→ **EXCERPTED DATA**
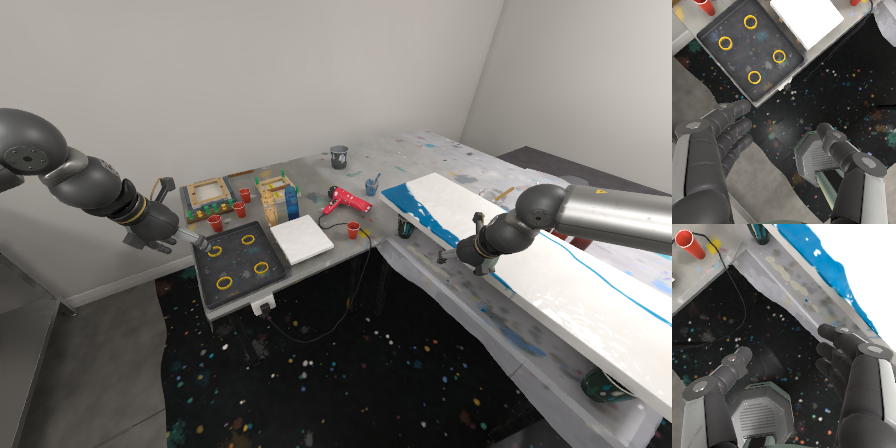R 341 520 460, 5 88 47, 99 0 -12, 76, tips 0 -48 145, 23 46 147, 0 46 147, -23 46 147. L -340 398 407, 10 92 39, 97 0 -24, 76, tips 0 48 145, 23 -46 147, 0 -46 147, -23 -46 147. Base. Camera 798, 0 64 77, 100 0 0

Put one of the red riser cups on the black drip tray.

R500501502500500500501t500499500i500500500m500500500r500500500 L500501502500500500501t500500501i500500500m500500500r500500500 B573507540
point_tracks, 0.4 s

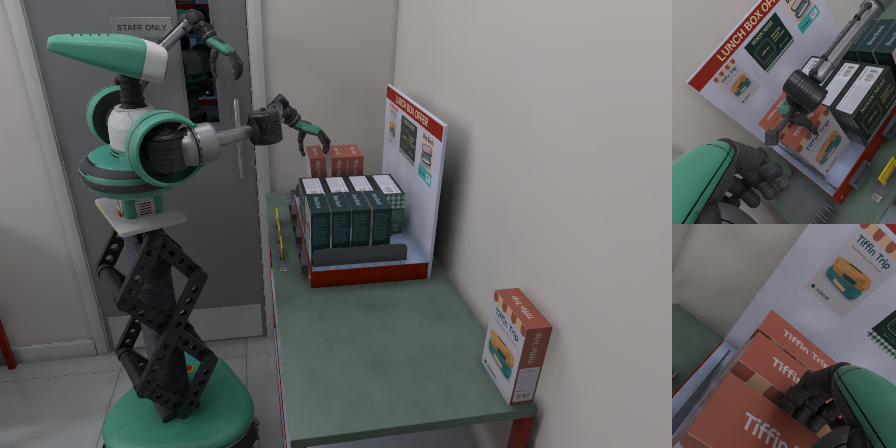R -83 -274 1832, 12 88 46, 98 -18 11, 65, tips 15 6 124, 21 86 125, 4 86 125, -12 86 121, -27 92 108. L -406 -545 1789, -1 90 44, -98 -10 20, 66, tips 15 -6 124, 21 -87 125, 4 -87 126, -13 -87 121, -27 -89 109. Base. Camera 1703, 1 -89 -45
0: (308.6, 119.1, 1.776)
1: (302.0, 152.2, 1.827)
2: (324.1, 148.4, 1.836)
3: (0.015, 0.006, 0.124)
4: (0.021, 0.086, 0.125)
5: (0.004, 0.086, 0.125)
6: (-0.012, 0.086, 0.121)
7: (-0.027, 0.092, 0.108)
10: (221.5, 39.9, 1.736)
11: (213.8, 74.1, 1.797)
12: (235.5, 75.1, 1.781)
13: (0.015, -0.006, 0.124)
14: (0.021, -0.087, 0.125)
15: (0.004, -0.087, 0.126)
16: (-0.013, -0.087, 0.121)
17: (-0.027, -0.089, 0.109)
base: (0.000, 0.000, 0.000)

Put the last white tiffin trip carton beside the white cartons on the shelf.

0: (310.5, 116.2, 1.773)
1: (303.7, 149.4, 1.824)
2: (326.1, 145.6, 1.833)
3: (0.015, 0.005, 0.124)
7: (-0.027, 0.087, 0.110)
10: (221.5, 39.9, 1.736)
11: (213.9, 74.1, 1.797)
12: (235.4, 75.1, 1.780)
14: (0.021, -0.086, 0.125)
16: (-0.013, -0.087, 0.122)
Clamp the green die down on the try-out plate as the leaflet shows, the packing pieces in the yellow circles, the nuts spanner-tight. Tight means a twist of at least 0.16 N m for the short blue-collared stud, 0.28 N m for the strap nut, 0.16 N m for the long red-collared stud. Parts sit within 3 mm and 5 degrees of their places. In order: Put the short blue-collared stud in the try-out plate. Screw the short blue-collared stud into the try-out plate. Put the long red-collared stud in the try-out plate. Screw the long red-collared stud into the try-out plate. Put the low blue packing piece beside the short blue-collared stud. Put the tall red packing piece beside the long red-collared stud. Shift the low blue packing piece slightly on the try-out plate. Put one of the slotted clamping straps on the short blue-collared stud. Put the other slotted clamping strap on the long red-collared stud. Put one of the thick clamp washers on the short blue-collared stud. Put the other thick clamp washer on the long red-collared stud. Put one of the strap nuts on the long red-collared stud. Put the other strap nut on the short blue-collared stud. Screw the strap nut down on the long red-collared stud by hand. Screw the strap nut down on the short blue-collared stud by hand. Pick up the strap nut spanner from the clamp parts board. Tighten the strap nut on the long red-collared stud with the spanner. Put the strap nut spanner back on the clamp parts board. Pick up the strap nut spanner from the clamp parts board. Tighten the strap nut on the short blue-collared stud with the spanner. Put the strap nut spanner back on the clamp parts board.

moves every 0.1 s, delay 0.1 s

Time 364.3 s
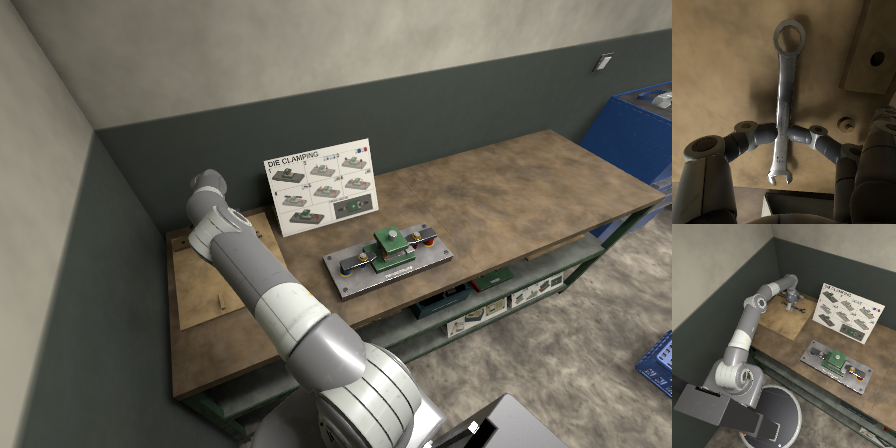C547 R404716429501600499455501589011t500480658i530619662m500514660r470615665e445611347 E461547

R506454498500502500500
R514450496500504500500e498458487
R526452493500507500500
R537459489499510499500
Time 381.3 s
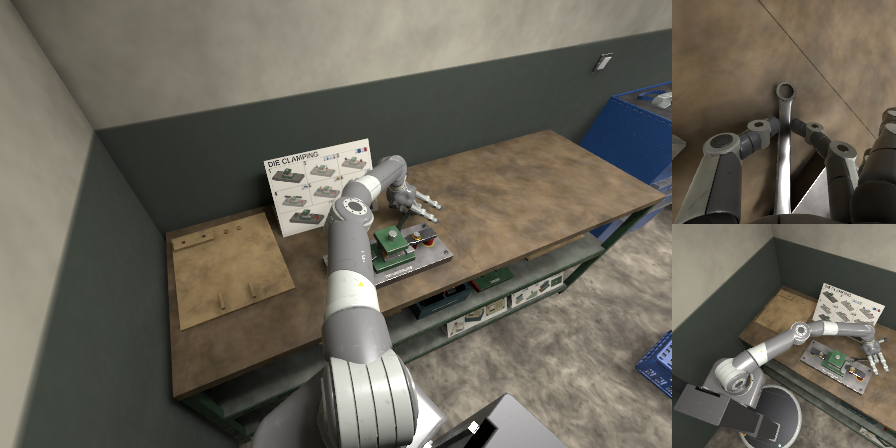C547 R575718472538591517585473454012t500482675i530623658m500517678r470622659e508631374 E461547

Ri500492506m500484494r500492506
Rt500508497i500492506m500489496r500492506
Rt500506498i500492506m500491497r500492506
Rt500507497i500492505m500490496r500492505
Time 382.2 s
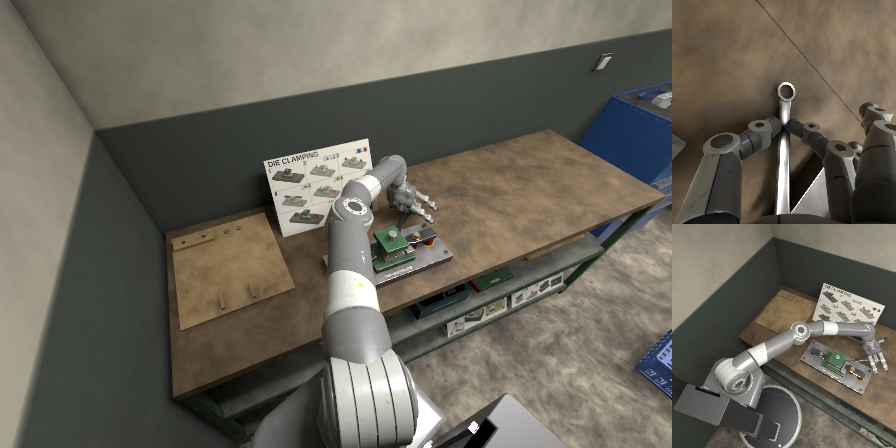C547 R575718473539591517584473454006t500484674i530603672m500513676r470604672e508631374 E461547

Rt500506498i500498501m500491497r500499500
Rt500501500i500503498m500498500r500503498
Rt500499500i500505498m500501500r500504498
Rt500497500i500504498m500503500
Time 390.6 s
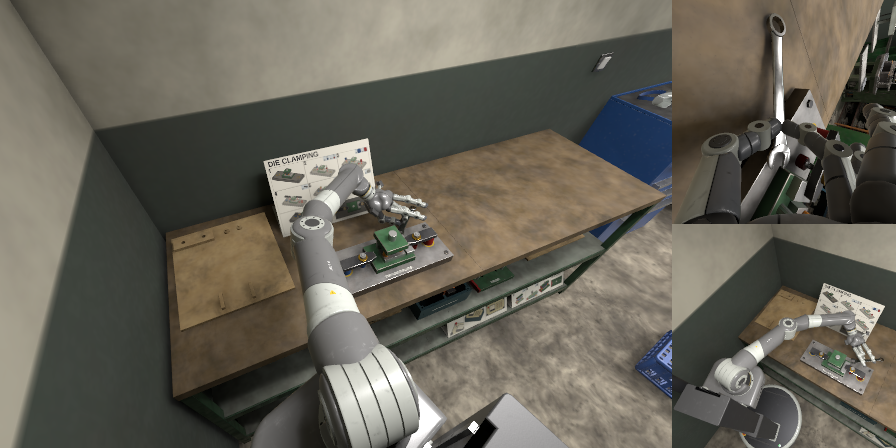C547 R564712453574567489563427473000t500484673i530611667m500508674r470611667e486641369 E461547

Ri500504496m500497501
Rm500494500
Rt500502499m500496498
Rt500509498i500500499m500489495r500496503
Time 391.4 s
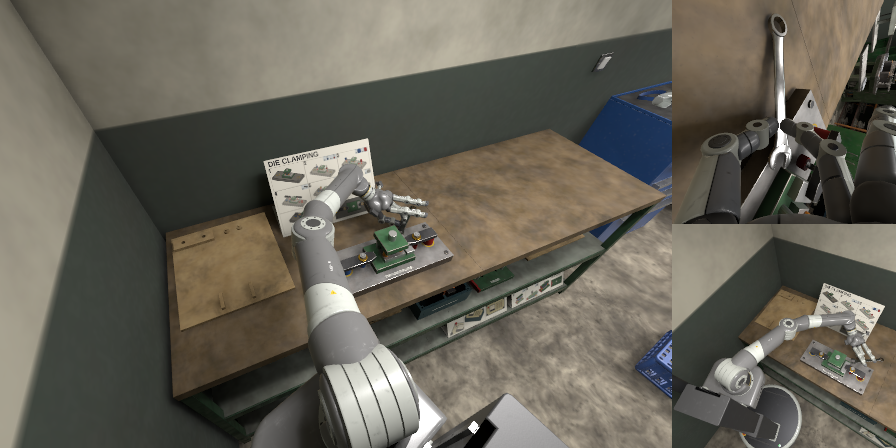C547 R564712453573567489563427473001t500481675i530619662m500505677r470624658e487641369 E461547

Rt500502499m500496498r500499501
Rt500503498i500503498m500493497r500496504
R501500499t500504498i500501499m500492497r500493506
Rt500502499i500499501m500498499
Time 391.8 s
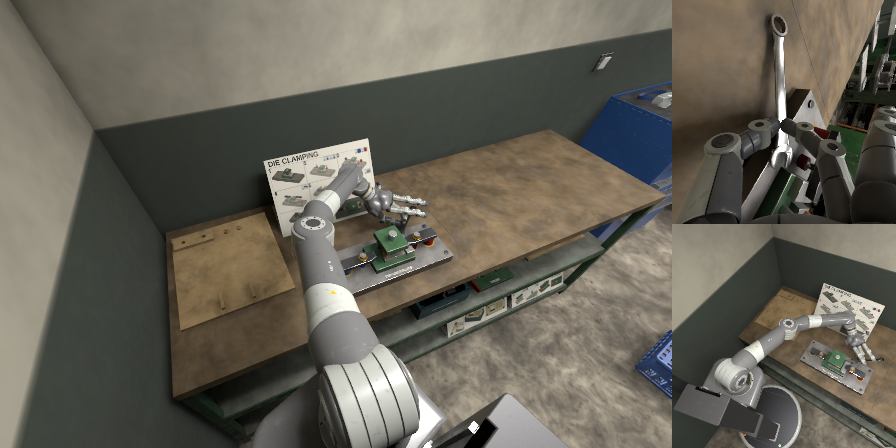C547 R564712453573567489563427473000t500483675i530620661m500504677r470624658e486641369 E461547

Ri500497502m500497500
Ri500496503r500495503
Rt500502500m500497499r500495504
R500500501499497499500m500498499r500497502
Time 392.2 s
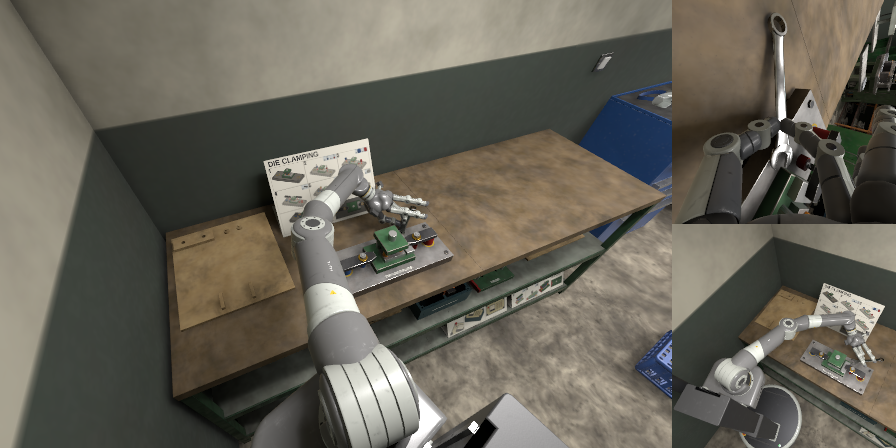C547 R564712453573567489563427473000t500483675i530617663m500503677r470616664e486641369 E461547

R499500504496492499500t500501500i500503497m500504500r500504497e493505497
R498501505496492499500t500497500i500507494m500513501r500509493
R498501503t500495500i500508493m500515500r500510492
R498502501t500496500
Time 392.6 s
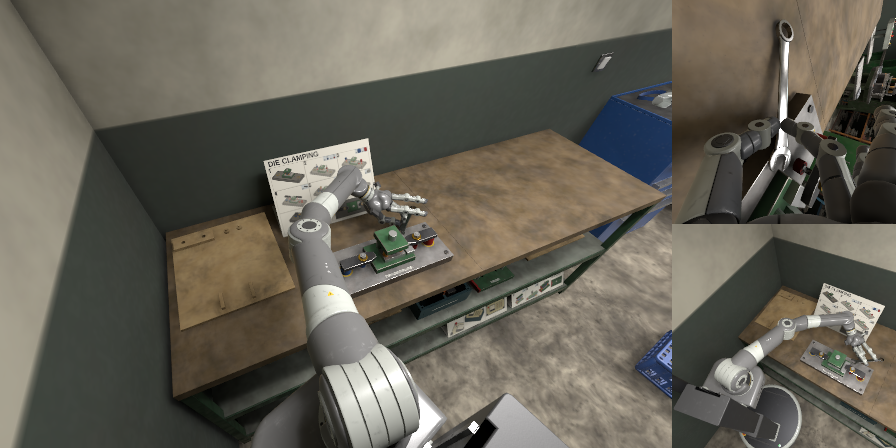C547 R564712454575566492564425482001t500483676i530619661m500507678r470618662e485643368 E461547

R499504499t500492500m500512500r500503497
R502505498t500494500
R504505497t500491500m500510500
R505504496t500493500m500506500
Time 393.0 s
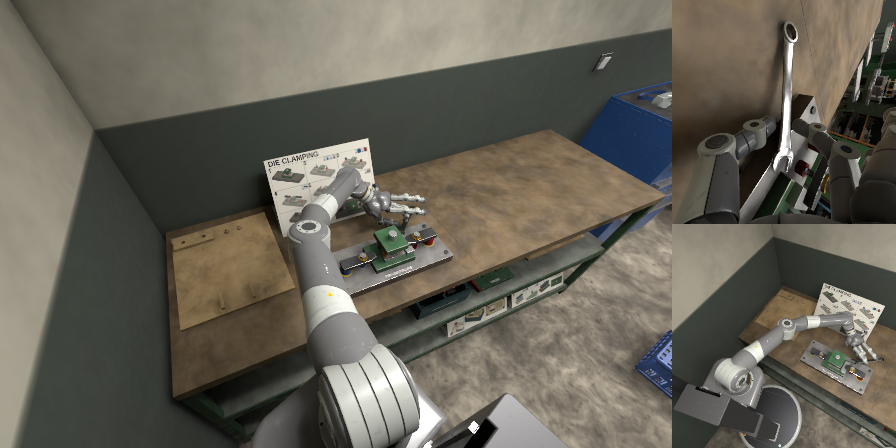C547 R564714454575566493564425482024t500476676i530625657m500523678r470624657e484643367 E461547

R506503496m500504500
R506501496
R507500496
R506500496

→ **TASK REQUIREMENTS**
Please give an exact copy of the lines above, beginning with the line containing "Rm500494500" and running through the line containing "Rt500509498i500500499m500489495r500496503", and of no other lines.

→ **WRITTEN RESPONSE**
Rm500494500
Rt500502499m500496498
Rt500509498i500500499m500489495r500496503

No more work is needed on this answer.